In experiments, mice infected with the influenza A virus had high antibody counts a month after vaccination with the new vaccine, compared with eight weeks for the current vaccine regimen.
After six months, the mice who were given the new vaccine survived a lethal influenza A infection.
Six months is roughly 25 percent of the life expectancy of a mouse, and Putnam is hopeful it could be long lasting in humans as well.
“Even if we have to give a booster shot every 10 years, like tetanus, that’s still very good,” Putnam said in a press release. “Theoretically it should last a long time.”
Although likely several years away from use in humans, if such a vaccine were successful, the implications for public health would be considerable.
“If we had a universal vaccine that gave you five years’ worth of prevention, we’d only have to use that one vaccine and we could vaccinate around the year. Every time someone had an encounter with the medical care system, whether a hospital, a physician’s office, a nurse, a pharmacist’s office… we could vaccinate them,” Schaffner said.
“We would not be limited to this crash program that we do every year trying to vaccinate people. We could do it in a cumulative fashion around the year,” he added. “It would change the whole way we administer influenza vaccine.”
Although the severity of influenza varies by the season, the Centers for Disease Control and Prevention (CDC) estimates that the influenza virus has resulted in between 9 million and 36 million illnesses, 140,000 to 710,000 hospitalizations and between 12,000 and 56,000 deaths annually in the United States since 2010.
“There is no question we need better flu vaccines. Current vaccines aren’t nearly as effective as we’d like. It seems about 50 to 60 percent at best, even if the vaccine is a good match to the circulating viruses, and less for those aged over 60,” Stephen Morse, PhD, professor of epidemiology at the Columbia University Medical Center, told Healthline.
More research needed
Morse says a universal flu vaccine would be a game changer for public health, but he adds it’s still too early to tell if research like the study from Cornell will be a success.
“It’s interesting and seems promising, but years at best from the hoped-for universal vaccine. Many vaccines that gave great results in mouse testing fail in humans. It’s an old, if wry, joke among people in the vaccine field that they’ve been able to save many mice from dreaded infectious diseases or that if we were mice we’d have all these vaccines by now,” he said.
“Influenza is a particularly tricky one, because mice are generally resistant to most human influenza viruses, requiring “mouse-adapted” laboratory strains to be used,” Morse added. “So mouse protection alone is usually more a sine qua non [an essential element] than a predictor of the vaccine’s effectiveness.”
The Cornell researchers are just one of many teams of scientists working toward a universal vaccine.
Some universal vaccines have reached clinical trials in humans, and infectious disease experts say this is promising.
“After years of relative inactivity in influenza vaccine development, there are now a number of new, novel, and imaginative ideas finally being tried. That’s a hopeful sign,” Morse said.
Schaffner says he is cautiously optimistic that we will one day have a universal flu vaccine. He describes such an achievement as a “holy grail” innovation in public health.
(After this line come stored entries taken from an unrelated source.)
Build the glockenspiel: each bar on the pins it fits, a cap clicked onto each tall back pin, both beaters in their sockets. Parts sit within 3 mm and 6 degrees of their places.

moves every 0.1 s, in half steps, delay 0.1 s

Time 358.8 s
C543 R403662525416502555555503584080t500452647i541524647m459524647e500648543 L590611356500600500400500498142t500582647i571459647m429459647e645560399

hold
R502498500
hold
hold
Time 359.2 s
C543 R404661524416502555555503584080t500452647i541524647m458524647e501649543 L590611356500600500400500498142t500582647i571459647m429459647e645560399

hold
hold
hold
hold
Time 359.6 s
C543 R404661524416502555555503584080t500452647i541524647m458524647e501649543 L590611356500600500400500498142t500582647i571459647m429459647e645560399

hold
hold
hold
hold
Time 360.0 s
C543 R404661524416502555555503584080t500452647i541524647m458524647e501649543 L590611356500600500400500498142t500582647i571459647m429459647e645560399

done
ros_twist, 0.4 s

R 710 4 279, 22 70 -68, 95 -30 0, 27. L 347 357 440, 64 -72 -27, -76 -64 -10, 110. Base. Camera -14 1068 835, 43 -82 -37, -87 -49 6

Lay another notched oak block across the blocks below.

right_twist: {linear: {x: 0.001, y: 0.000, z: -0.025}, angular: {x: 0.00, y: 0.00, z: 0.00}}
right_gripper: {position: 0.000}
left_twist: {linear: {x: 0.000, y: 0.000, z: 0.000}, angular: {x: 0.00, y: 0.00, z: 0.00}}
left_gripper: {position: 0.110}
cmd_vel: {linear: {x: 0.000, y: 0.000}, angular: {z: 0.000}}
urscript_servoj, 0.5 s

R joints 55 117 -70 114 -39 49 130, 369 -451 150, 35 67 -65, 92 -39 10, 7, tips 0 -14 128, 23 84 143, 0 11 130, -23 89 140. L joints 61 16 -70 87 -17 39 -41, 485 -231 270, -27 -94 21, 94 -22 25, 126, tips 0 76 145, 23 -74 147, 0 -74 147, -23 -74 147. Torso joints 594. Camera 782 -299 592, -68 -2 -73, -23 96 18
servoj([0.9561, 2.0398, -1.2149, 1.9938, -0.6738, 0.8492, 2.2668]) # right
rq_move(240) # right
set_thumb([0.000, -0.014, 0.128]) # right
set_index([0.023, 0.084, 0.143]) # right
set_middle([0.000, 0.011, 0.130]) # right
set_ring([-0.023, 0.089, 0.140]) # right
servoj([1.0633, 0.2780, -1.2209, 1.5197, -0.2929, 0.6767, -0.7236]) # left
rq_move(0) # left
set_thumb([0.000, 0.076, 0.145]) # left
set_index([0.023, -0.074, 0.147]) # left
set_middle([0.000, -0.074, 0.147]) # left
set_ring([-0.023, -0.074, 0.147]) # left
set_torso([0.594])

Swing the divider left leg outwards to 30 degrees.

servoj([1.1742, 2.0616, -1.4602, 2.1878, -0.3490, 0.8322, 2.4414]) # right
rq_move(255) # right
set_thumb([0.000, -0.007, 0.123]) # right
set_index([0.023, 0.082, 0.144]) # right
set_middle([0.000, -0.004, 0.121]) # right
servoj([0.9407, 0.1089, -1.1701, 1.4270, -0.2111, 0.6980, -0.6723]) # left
“If somebody is truly successful (in creating a universal influenza vaccine), they would make the shortlist for the Nobel Prize consideration in my opinion,” Schaffner said. “The impact on the general literal health on humanity would be so enormous.
“Any way you measure it, influenza has an enormous disruptive impact around the world annually,” he added. “We would love to blunt if not reduce substantially the impact of this epidemic around the world. We would save many lives and save a lot of money.”